Eric Feigl-Ding, an epidemiologist and visiting scientist at the Harvard T.H. Chan School of Public Health, said colleges are doing the right thing by planning for all possibilities.
“I think colleges should all definitely make plans for delaying start dates and for intermittent closings and reopenings, because epidemiology modeling suggests we may have to go into open and close waves until potentially even 2022,” he said.
On Tuesday, researchers from the Chan school said some degree of social distancing may still be needed in the United States until 2022 to stop large outbreaks.
Colleges Changing Grading Systems
Colleges are also making decisions on how students will be graded for the spring 2020 semester. Many are changing their grading policies from letter grades to Pass/Fail, including Yale University in New Haven, Conn., and Columbia University in New York City.
“I think that it’s a great alternative and I hope that colleges all over the country are going to commit to making that move,” Columbia Professor Jenny Davison told CNN. “To me, it really seems unconscionable for us to do anything else.”
At BU, all undergraduate students will be given a letter grade in each of their classes upon completion of the coursework. Students will then have the option to designate any of their courses taken in spring 2020 as “Credit/No Credit.”
This designation differs from Pass/Fail, according to the school’s website, because students can count Credit/No Credit courses toward their major or minor. The designation also will not impact a student’s GPA.

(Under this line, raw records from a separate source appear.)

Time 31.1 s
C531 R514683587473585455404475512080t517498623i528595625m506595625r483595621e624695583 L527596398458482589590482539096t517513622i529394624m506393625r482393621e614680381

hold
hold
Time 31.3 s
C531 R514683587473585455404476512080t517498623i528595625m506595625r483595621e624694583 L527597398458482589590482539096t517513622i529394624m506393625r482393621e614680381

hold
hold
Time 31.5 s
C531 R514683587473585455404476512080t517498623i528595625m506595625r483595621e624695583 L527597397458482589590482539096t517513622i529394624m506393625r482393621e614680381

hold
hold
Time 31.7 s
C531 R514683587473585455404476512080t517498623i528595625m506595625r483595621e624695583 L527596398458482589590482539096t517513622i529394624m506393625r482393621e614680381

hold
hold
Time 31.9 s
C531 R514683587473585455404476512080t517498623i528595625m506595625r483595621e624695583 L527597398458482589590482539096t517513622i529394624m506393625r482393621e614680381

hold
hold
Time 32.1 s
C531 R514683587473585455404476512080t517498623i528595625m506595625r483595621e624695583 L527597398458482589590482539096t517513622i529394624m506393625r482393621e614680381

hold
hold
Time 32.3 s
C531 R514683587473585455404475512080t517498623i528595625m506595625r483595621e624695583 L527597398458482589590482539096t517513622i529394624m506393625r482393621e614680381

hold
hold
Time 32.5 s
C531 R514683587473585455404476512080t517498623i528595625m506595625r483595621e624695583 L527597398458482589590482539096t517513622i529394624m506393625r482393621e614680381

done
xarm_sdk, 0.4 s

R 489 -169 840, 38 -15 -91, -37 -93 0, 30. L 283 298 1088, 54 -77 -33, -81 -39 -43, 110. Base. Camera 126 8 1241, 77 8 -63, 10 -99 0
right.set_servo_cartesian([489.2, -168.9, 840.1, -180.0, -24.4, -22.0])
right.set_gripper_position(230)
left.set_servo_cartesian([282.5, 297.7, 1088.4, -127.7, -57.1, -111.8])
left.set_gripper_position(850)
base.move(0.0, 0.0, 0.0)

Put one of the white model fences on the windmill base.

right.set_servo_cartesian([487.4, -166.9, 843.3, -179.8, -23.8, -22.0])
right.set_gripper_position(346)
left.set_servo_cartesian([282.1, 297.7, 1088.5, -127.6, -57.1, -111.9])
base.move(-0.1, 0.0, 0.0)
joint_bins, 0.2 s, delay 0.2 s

Colby College in Maine, the University of California Davis and the University of Vermont are also giving students the option to take a course for a grade or as Pass/Fail, according to NPR.
“Our goal was to give students as much flexibility and choice as possible and allow our students to focus on learning and doing their best work knowing that they have control over how they are evaluated,” said Margaret McFadden, who oversaw the changes to Colby’s grading system.